Food allergy

Food allergies in children are on the rise worldwide, with symptoms ranging from mild skin rash to life-threatening anaphylaxis.

In food allergy, the immune system incorrectly identifies the specific food as a threat when entering the body.

Some symptoms are mild but severe symptoms like breathing difficulties (anaphylaxis) can be life-threatening. Mild skin rash (hives), face swelling, vomiting and tummy pain indicate a mild reaction while severe, potentially fatal anaphylaxis causes noisy/difficulty breathing, persistent coughing, voice change, going pale and floppy or collapsing.

Over 90 percent of childhood food allergies in Australia are to egg, milk, peanut, tree nuts, wheat, soy, fish or shellfish. 

Most resolve during primary school but those to peanut, tree nuts, fish and shellfish are more likely lifelong. Peanut allergy is the most common cause of anaphylaxis.

 *Seek medical advice if worried that your child has a food allergy.

Who does it affect?

Who does it affect?

  • Australia has the highest reported rates of childhood food allergy in the world.
  • Our Melbourne study HealthNuts found that one in 10 babies and one in 20 primary school-aged children have a food allergy.
  • On average, one child in every classroom will have a food allergy.
  • Over the past two decades, admitted to hospital with severe food allergy reactions (anaphylaxis) in Australia has increased by more than 350 percent. Admissions for peanut anaphylaxis have also increased dramatically.

Our food allergy research

Our food allergy research

The Population Allergy Group hosts the National Allergy Centre of Excellence and the Centre for Food & Allergy Research to unite researchers to prevent allergy and harmful events.

Our large population-based studies HealthNuts, EarlyNuts and SchoolNuts, involve over 16,000 children. These studies have helped to understand the risk factors and consequences of food allergy, informed changes to food allergy prevention, diagnosis and management and led to large scale clinical trials of novel food allergy prevention strategies. Research on data and samples from these cohorts is ongoing to develop safer diagnostics and improve management for children and adolescents living with food allergy, and their families.

Our Allergy Immunology group focuses on causes of food allergies and identifying and evaluating new treatments to induce clinical remission (sustained unresponsiveness). Trials include comparing peanut immunotherapy alone with combined therapy and studying cell changes associated with long-lasting versus short-lived remission. The effects of treatment on quality of life and comparison of the benefits associated with remission versus desensitisation are also being studied. 

Learn more

For an overview of the paediatric food allergy research currently ongoing or recently completed in Australia, visit the Murdoch Children's led National Allergy Centre of Excellence and Centre for Food & Allergy Research.

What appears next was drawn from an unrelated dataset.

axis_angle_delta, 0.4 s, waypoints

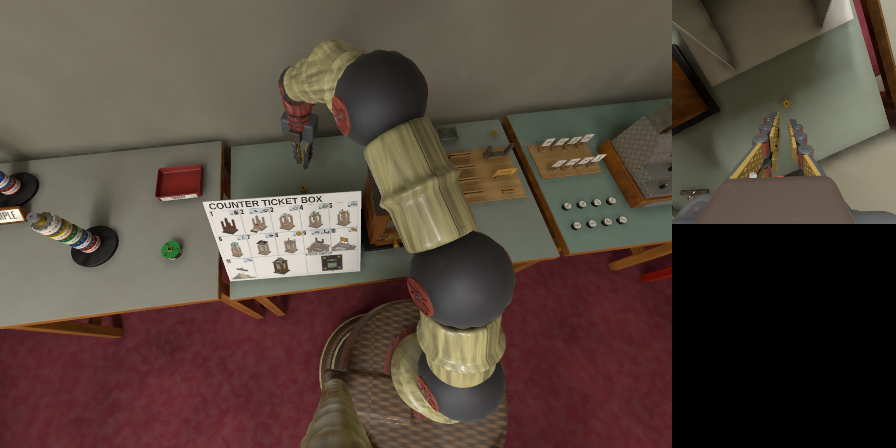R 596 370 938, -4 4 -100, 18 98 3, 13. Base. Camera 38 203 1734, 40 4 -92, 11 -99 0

Population-based cohorts studies  

Food allergy prevention clinical trials 

Food allergy early intervention/treatment clinical trials 

Our vision

Our vision

In the next decade, our goal is to reverse the food allergy epidemic in Australia – and beyond. Our focus is on implementing strategies that prevent food allergy from developing, identifying early interventions to reduce the number of food allergies and offering children and adolescents treatments that induce remission of allergy. This will free millions from the burden of food avoidance and improve quality of life.

Where to next?

Where to next?

The Population Allergy Group will continue working towards reducing the prevalence of childhood food allergy in Australia and globally through improved prevention and early intervention. To prevent the current 10 per cent of infants developing food allergy, and for those that we can’t prevent, implement precision early intervention to give each child the best chance of living without food allergy.

We will do this by generating, translating and evaluating new knowledge about novel strategies to prevent – and early targeted interventions to treat – young children with food allergy. For children and teenagers currently living with food allergy, we will focus on reducing harm by identifying and implementing strategies to prevent adverse reactions to foods.

The Allergy Immunology Group plans to develop the successful peanut oral immunotherapy treatment commercially through Prota Therapeutics - a biotech start-up established at the Murdoch Children's so that children with peanut allergy can be freed from the burden of living with their allergy.

We will try to determine whether our oral immunotherapy approach can be applied to other food allergies, and examine whether clinical remission and desensitisation are long-lasting as well as the long-term impact of treatment on quality of life and the risks and benefits of remission compared with desensitisation in the real world.